NASHVILLE, Tenn. (WTVF) — The continued debate over the Nathan Bedford Forrest bust brought strong words during committee discussion Tuesday.
The question: should the bust remain in the state capitol? Forrest was a Confederate General during the Civil war, a slave trader and an early KKK leader.
During discussion in the Naming, Designating and Private Acts Committee, Historian Michael Bradley was questioned about the Confederate general's role in the Civil War.
"How many people can you massacre and still be honored, out of curiosity, asked Rep. Jason Hodges (D) Clarksville. "You're not disputing that the guy didn't massacre people. You're disputing how many and what's a good number to still be honored in the state of Tennessee?"
"First of all, we do not know how many people were massacred, that is if we use the term massacre at all. Because the term 'massacre' is obviously a loaded word, explained Bradley. "It was never used by some people. It was by others. For many years, Forrest was referred to as 'The Butcher of Ft. Pillow' massacre was used by the..."

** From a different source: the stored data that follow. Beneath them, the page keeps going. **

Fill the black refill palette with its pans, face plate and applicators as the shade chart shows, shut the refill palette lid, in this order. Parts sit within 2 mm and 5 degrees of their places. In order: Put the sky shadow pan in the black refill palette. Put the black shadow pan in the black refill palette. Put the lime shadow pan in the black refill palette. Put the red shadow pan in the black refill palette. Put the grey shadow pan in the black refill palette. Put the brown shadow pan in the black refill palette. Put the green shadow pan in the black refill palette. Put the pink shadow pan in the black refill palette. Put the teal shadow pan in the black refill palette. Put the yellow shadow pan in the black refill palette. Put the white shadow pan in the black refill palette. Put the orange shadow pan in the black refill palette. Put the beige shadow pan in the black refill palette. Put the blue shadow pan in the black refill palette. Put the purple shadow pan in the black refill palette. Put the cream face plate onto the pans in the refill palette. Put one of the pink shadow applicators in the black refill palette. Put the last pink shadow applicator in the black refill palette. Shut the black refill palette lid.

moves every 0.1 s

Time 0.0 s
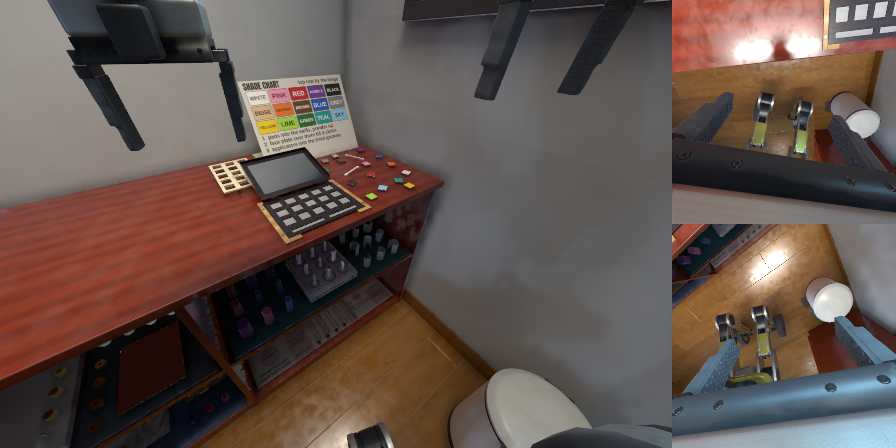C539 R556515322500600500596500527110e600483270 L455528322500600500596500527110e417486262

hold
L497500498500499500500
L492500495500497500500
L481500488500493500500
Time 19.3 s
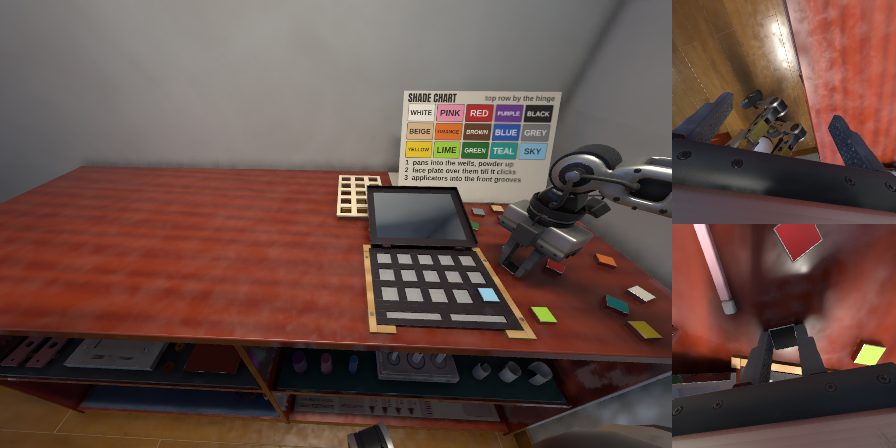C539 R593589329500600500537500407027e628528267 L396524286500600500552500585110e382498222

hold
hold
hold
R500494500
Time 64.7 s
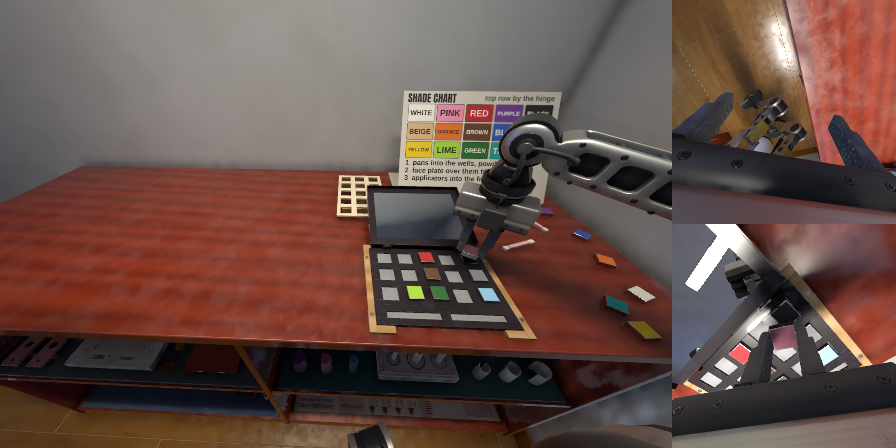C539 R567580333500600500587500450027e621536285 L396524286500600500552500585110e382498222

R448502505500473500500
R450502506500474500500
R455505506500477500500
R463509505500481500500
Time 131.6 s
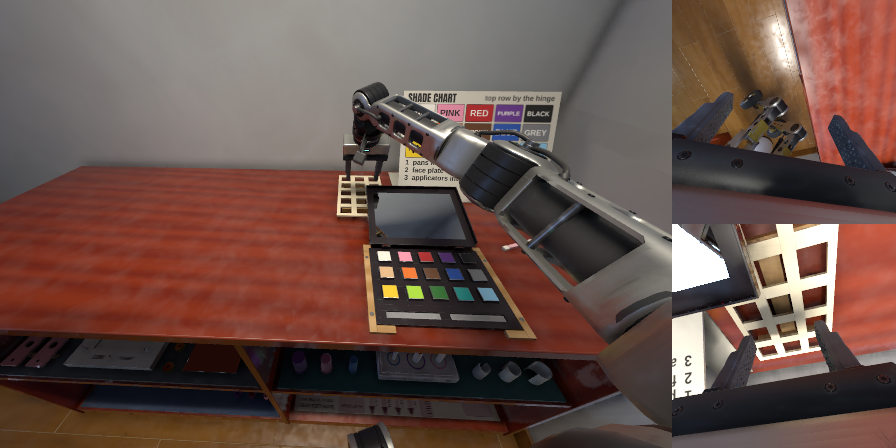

Rep. Hodges cut Bradley off saying, "Well let's go with butcher. How many people can I butcher and still be honored by the state of Tennessee?"
Bradley went on to answer the question saying, "Probably a large number because many of our people have done it in the past including some of those who have statues on the capitol grounds."
Forrest led troops in the Fort Pillow Massacre in which an estimated 300 African-American soldiers were killed instead of being taken as prisoners of war.